MUMBAI: The Indian rupee is tipped to open near its record low of 83 to the US currency on Thursday, as the surge in Treasury yields and the dollar index, fuelled a broader decline in Asian currencies and shares.
The rupee is expected to open at 82.98-83.02 per US dollar, compared with a record low of 83.02 in the previous session. Large corporate dollar and custodial outflows had prompted a selloff in the currency toward the last one-and-a-half hour of trade on Wednesday, traders said.
The dollar’s broad strength and stop losses at 82.40, a level the Reserve Bank of India was likely protecting, accentuated the rupee’s decline.

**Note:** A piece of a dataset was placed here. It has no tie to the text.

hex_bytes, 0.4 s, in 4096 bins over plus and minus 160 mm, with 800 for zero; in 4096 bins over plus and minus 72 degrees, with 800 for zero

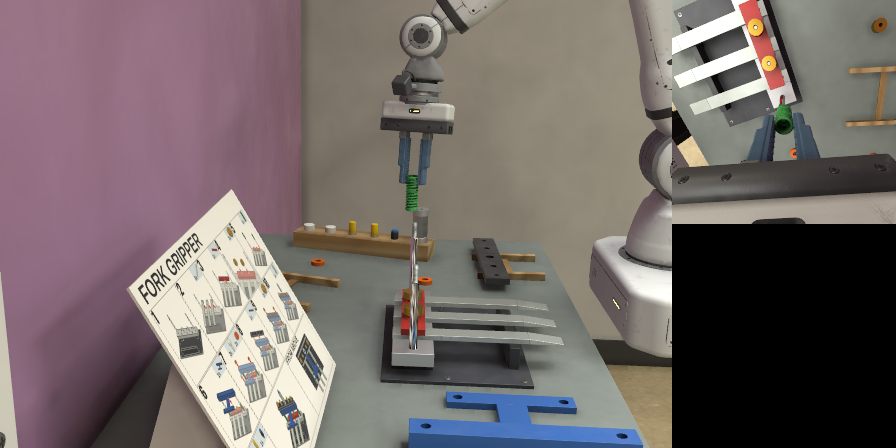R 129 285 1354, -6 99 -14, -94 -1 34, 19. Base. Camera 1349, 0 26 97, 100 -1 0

The “saving grace” for the rupee after “yesterday’s meltdown” is that post regular trading hours, it was broadly flat at around the 83 level, a currency dealer at a Mumbai-based bank said.
“In initial trades, traders will be looking to assess how sticky this new big figure proves.” The selloff in US Treasuries resumed on Wednesday, pushing near-maturity and longer-maturity Treasury yields to fresh multi-year highs.

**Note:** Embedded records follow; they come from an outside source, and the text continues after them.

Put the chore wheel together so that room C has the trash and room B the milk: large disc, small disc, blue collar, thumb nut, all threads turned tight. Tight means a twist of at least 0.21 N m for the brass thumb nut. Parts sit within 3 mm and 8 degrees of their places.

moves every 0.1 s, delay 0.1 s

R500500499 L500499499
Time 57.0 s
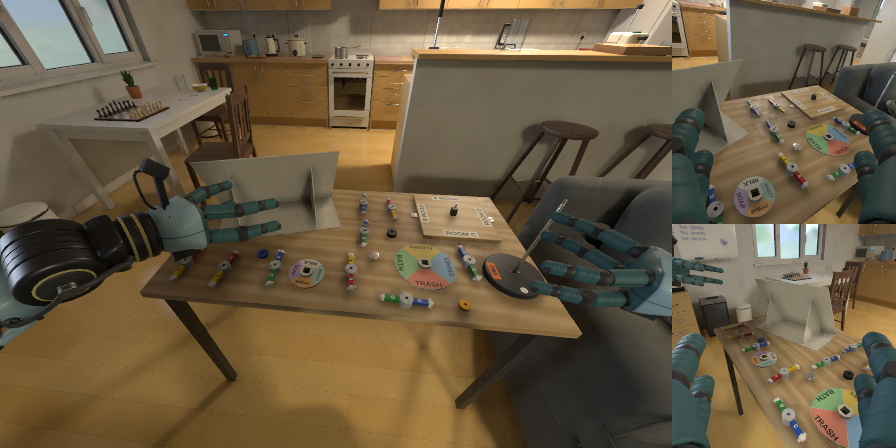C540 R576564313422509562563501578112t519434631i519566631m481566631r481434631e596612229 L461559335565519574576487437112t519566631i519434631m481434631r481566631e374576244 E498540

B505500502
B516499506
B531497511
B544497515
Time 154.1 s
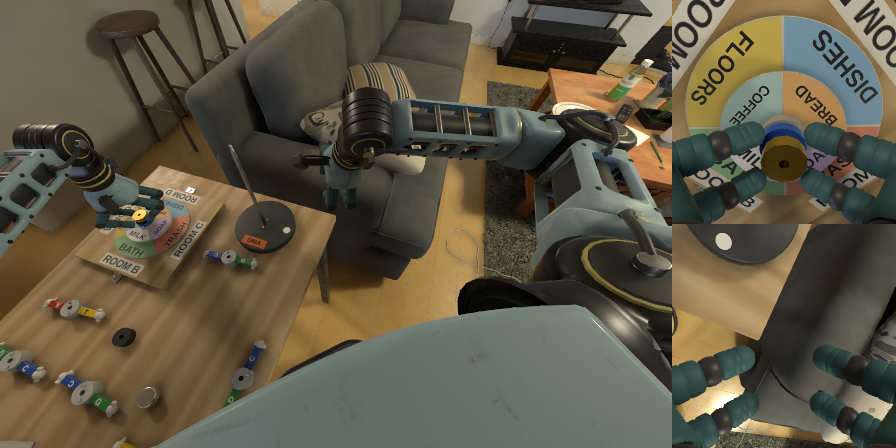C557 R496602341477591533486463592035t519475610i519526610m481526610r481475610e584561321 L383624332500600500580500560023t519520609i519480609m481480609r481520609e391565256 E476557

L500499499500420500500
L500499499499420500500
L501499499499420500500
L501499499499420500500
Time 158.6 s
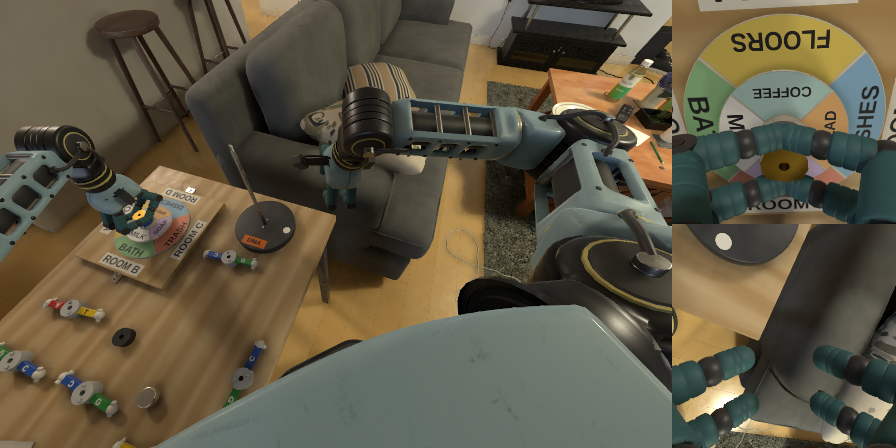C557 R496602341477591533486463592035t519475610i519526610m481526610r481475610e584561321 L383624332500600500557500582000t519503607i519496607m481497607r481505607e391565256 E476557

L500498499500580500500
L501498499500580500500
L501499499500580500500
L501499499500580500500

Yields had spiked despite a weak US housing report.
The bets on the US Fed to continue hiking rates aggressively got a boost after Minneapolis Fed President Neel Kashkari said underlying inflation pressures probably have not peaked yet.
Fed funds futures have priced in a near 94% chance of a 75 bps rate rise in November, and a 76% probability of another 75 bps increase in December, according to the CME FedWatch Tool.
The rise in yields and safe-haven demand catapulted the dollar index back to above the 113-levels.
The onshore Chinese yuan dropped to 7.2474 to the dollar, leading Asian currencies lower. US equity futures extended their decline and Asian shares were down 1% to 2.7%.